Oyun oynayacağız diye gerdeğe sokmuş
Abone olİşte çocuk gelinlerin kan donduran hikayeleri...
Van’ın Çatak İlçesi’nden 2,5 yıl önce Siirt’in Pervari
İlçesi Yapraktepe Köyü’ne “berdel” usulüyle gelin giden 14
yaşındaki Kader Erten’in silahla öldürülmesi gözleri yine çocuk
gelinlere çevirdi. İşte çok çarpıcı yaşanmış
örnekler...
ABD’de Cleveland’da bir şiddeti önleme merkezinde 3 yıl çalıştıktan
sonra Türkiye’ye dönüş yapan Adli Tıp Kurumu Eski Başkanı Prof. Dr.
Oğuz Polat ve ekip arkadaşları Van Yüzüncü Yıl Üniversitesi
Sosyoloji Bölümü’nden Araştırma Görevlisi Sabahat Ölçer ile öğretim
görevlisi Begüm Kocamaz, Van’ın farklı mahallelerinde yaşayan çocuk
gelinleri araştırdı. Akşam'ın haberine göre 57 günde tamamlanan
çalışma sonucunda çocuk gelinlerin hikayeleri derlendi. Polat,
hikayelerin ilerleyen günlerde kitaplaştırılacağını söylüyor. İşte
kimlikleri gizli tutulan o çocuk gelin öyküleri:
EŞİMLE KARDEŞ GİBİYDİK
“Köyde yaşadık, büyüdük. Akraba evliliği yaptım. Kayınvalidem de
halamdı. Anneannemle kaldığım zaman eşimle tanışmıştık. Daha
doğrusu bir ağabey kardeştik. Eşim benden on, on bir yaş büyüktü.

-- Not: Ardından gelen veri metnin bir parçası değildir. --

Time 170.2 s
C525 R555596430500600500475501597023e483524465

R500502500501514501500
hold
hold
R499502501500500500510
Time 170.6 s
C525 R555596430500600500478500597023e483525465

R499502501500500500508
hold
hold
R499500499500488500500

Anneannemin yanında fazla kalamadım. Çok sıkılıyordum ve ailemi
özlüyordum. Üç yıl kaldıktan sonra beni annemlerin yanına geri
gönderdi.
Halam bayramın ilk günü bize geldi. O zaman küçüğüm, dışarıda
oynuyordum. Sonra gitti. Sonraki gün tekrar geldi. Yanında
başkaları da vardı. Ama bu defa beni istemeye gelmişlerdi. İşte
verdiler, düğün olacak. Hemen nişan oldu. Nişandan sonra sürekli
ağlamaya başladım.”
KORKUDAN TİTRİYORDUM
“Düğünümüz oldu. Beni baba evinden alıp köye götürdüler.
Kaynanam, halam olduğu için kimse benimle birlikte gelmemişti.

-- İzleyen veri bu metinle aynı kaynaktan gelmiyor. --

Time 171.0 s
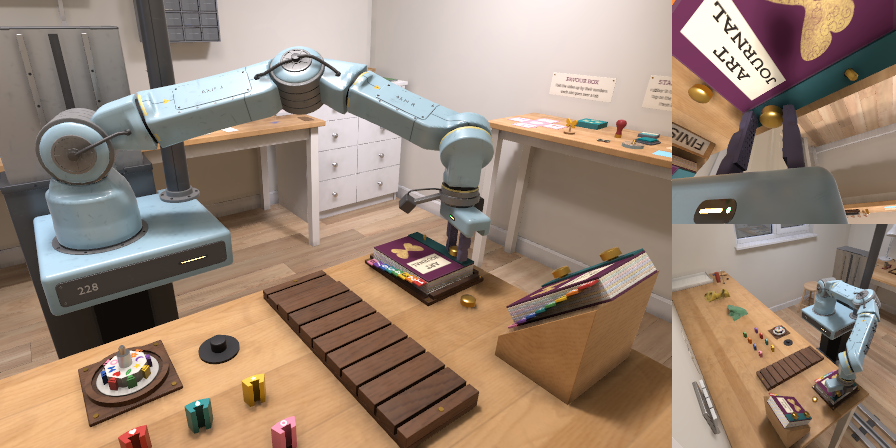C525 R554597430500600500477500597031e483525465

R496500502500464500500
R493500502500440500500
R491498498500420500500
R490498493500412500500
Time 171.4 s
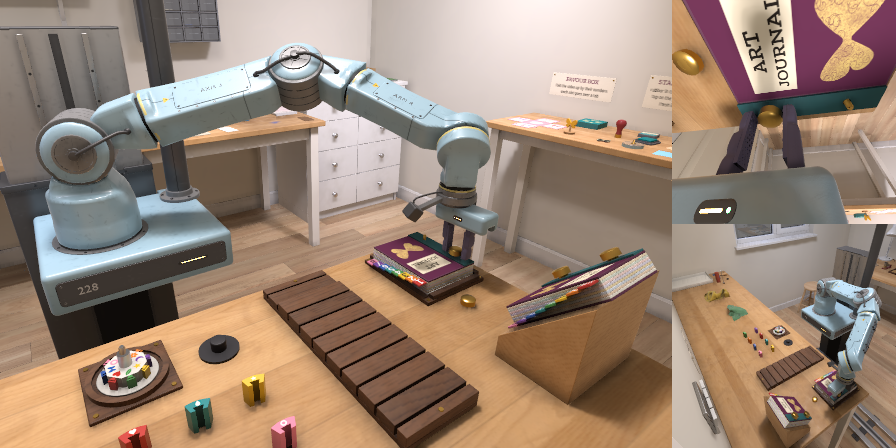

Akşam oldu. Ne yapacağımı bilmiyordum. Korkuyordum. İlk gecem çok
kötüydü. Şu an hatırlıyorum da. Eşim daha yanıma gelmeden önce
titremeye başladım, bayıldım. Kolonya falan verdiler. Beni
ayılttıktan sonra eşim geldi odaya. Bana, “Gel seninle
evcilik oyunu oynayalım” dedi. Bu cümleyi hayatım boyunca
unutmayacağım. Annemi, babamı hiç affedemiyorum gerçekten. Yani
çocuk ya bilmez diye “Gel oyun oynayalım” dedi, anlamadım. Şimdi
aklıma geliyor hiçbir şey diyememişim.”
‘BEN HİÇ ÇOCUK OLMADIM'
Bir başka çocuk gelin: Çocukluğumda, diğer çocuklar gibi oynamaya gitmedim. Üstüme böyle güzel bir kıyafet giymedim. Köydeydik. İşte koyuna, sürüye, tarlaya. Oraya buraya git, onun için çocukluğumu hiç yaşamadım. Küçüktüm, amcamın oğlunu sevdiğimde. O zamanlar o ortaokula gidiyordu. Ben de on üç yaşındaydım. Evlerimiz yakındı beraber oyunlar oynardık. Nişanlandığımda 13 yaşındaydım. O gece gerdeğe girecektik aşırı korktum. Hiç kimse de anlatmamıştı. Daha yeni adet olmuştum. Çok korktum, titreme oldu bende. Ağladım sabaha kadar. Kanamam olduğu zaman, çarşafı aldılar. Sağdıç elinde tabancayla havaya bir el ateş attı. Ondan da çok korktum. Babamlar duydu. O zaman korkunun yanına bir de utanma eklenmişti. İlk başlarda eşimle anlaşamıyorduk. Ağlıyordum. Sonra alıştım.”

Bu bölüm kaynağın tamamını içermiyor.